Stephen Murdoch

Personal information
- Full name: Stephen Joseph Murdoch
- Born: 6 August 1983 (age 43) Wellington, New Zealand
- Batting: Right-handed

Career statistics
| Competition | FC | LA | T20 |
| Matches | 83 | 61 | 49 |
| Runs scored | 5306 | 2042 | 976 |
| Batting average | 37.10 | 36.46 | 24.40 |
| 100s/50s | 13/31 | 5/12 | 0/7 |
| Top score | 171 | 136 | 92* |
| Balls bowled | 14 | – | – |
| Wickets | 1 | – | – |
| Bowling average | 13.00 | – | – |
| 5 wickets in innings | 0 | – | – |
| 10 wickets in match | 0 | – | – |
| Best bowling | 1/0 | – | – |
| Catches/stumpings | 53/– | 22/– | 21/– |
- Source: Cricinfo, 9 November 2019

= Stephen Murdoch =

New Zealander cricketer (born 1983)

Stephen Murdoch (born 6 August 1983) is a New Zealand cricketer who has played for Wellington and Canterbury.
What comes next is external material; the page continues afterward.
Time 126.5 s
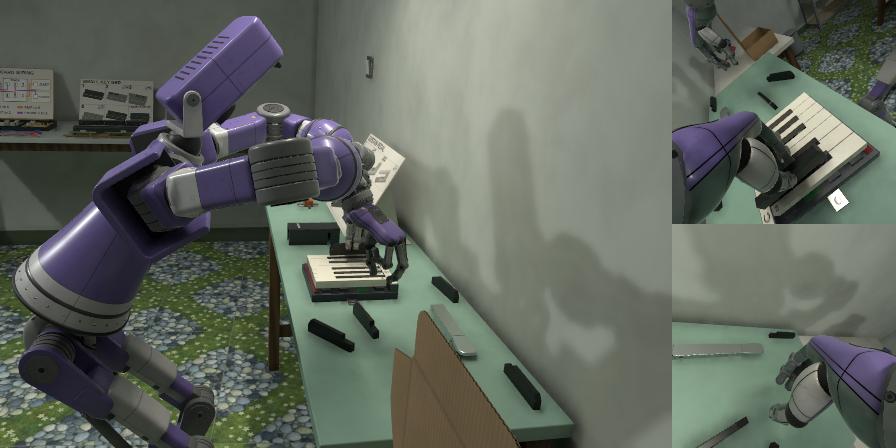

After playing for Wellington from 2009–10 to 2017–18, in June 2018 Murdoch was awarded a contract with Canterbury for the 2018–19 season. In February 2019, in the 2018–19 Plunket Shield season, Murdoch scored his 5,000th run in the Plunket Shield.

Batting in his usual position at number three, Murdoch hit his highest first-class score of 171 for Wellington against Central Districts in Nelson in 2015–16. He made his highest List A score in 2012-13 when Wellington were chasing Otago's total of 349; going to the wicket at 6 for 1 he made 136 off 124 balls, adding 273 for the second wicket with Michael Papps, and Wellington went on to win with eight balls to spare.